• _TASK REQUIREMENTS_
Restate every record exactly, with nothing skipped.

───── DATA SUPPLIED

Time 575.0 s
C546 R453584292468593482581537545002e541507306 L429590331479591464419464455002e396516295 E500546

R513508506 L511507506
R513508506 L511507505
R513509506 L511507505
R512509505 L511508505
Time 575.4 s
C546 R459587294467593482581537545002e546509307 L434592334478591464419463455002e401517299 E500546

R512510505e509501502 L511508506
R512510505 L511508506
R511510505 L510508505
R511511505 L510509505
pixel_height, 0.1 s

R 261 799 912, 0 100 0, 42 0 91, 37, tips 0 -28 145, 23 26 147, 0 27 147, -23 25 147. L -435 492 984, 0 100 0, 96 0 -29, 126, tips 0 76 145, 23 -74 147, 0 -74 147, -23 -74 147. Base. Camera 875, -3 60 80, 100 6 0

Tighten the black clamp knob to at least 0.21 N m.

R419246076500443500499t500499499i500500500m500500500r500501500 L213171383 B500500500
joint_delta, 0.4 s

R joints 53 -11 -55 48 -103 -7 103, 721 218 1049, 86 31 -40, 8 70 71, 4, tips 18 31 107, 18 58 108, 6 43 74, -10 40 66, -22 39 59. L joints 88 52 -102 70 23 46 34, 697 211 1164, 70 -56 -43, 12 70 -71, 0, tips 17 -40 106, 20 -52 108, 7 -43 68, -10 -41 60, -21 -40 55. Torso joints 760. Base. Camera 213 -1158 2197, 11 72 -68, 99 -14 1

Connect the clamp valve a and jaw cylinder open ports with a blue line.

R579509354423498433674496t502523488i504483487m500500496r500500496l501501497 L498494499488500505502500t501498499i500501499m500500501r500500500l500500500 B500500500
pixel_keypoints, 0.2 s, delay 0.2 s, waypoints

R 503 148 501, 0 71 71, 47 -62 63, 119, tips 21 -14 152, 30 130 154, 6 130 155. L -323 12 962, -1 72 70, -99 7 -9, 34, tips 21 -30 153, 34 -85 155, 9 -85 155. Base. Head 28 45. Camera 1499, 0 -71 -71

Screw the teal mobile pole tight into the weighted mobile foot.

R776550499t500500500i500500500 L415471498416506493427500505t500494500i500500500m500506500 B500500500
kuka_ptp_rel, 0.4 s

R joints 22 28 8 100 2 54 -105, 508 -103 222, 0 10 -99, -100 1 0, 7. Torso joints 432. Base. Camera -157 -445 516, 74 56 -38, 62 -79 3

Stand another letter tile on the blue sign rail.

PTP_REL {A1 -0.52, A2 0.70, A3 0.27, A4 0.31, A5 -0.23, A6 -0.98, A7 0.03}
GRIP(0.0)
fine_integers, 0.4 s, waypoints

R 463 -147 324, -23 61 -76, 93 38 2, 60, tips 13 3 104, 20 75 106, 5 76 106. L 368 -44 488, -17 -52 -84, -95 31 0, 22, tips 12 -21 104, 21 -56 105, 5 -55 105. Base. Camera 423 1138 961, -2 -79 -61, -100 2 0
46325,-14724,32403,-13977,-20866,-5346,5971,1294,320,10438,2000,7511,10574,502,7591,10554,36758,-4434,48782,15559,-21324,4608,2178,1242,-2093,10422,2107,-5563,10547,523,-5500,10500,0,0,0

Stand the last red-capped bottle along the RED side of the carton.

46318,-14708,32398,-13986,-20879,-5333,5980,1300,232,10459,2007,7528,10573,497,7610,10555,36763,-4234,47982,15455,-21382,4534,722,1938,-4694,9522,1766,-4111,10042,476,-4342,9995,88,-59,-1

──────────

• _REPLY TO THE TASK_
Time 575.0 s
C546 R453584292468593482581537545002e541507306 L429590331479591464419464455002e396516295 E500546

R513508506 L511507506
R513508506 L511507505
R513509506 L511507505
R512509505 L511508505
Time 575.4 s
C546 R459587294467593482581537545002e546509307 L434592334478591464419463455002e401517299 E500546

R512510505e509501502 L511508506
R512510505 L511508506
R511510505 L510508505
R511511505 L510509505
pixel_height, 0.1 s

R 261 799 912, 0 100 0, 42 0 91, 37, tips 0 -28 145, 23 26 147, 0 27 147, -23 25 147. L -435 492 984, 0 100 0, 96 0 -29, 126, tips 0 76 145, 23 -74 147, 0 -74 147, -23 -74 147. Base. Camera 875, -3 60 80, 100 6 0

Tighten the black clamp knob to at least 0.21 N m.

R419246076500443500499t500499499i500500500m500500500r500501500 L213171383 B500500500
joint_delta, 0.4 s

R joints 53 -11 -55 48 -103 -7 103, 721 218 1049, 86 31 -40, 8 70 71, 4, tips 18 31 107, 18 58 108, 6 43 74, -10 40 66, -22 39 59. L joints 88 52 -102 70 23 46 34, 697 211 1164, 70 -56 -43, 12 70 -71, 0, tips 17 -40 106, 20 -52 108, 7 -43 68, -10 -41 60, -21 -40 55. Torso joints 760. Base. Camera 213 -1158 2197, 11 72 -68, 99 -14 1

Connect the clamp valve a and jaw cylinder open ports with a blue line.

R579509354423498433674496t502523488i504483487m500500496r500500496l501501497 L498494499488500505502500t501498499i500501499m500500501r500500500l500500500 B500500500
pixel_keypoints, 0.2 s, delay 0.2 s, waypoints

R 503 148 501, 0 71 71, 47 -62 63, 119, tips 21 -14 152, 30 130 154, 6 130 155. L -323 12 962, -1 72 70, -99 7 -9, 34, tips 21 -30 153, 34 -85 155, 9 -85 155. Base. Head 28 45. Camera 1499, 0 -71 -71

Screw the teal mobile pole tight into the weighted mobile foot.

R776550499t500500500i500500500 L415471498416506493427500505t500494500i500500500m500506500 B500500500
kuka_ptp_rel, 0.4 s

R joints 22 28 8 100 2 54 -105, 508 -103 222, 0 10 -99, -100 1 0, 7. Torso joints 432. Base. Camera -157 -445 516, 74 56 -38, 62 -79 3

Stand another letter tile on the blue sign rail.

PTP_REL {A1 -0.52, A2 0.70, A3 0.27, A4 0.31, A5 -0.23, A6 -0.98, A7 0.03}
GRIP(0.0)
fine_integers, 0.4 s, waypoints

R 463 -147 324, -23 61 -76, 93 38 2, 60, tips 13 3 104, 20 75 106, 5 76 106. L 368 -44 488, -17 -52 -84, -95 31 0, 22, tips 12 -21 104, 21 -56 105, 5 -55 105. Base. Camera 423 1138 961, -2 -79 -61, -100 2 0
46325,-14724,32403,-13977,-20866,-5346,5971,1294,320,10438,2000,7511,10574,502,7591,10554,36758,-4434,48782,15559,-21324,4608,2178,1242,-2093,10422,2107,-5563,10547,523,-5500,10500,0,0,0

Stand the last red-capped bottle along the RED side of the carton.

46318,-14708,32398,-13986,-20879,-5333,5980,1300,232,10459,2007,7528,10573,497,7610,10555,36763,-4234,47982,15455,-21382,4534,722,1938,-4694,9522,1766,-4111,10042,476,-4342,9995,88,-59,-1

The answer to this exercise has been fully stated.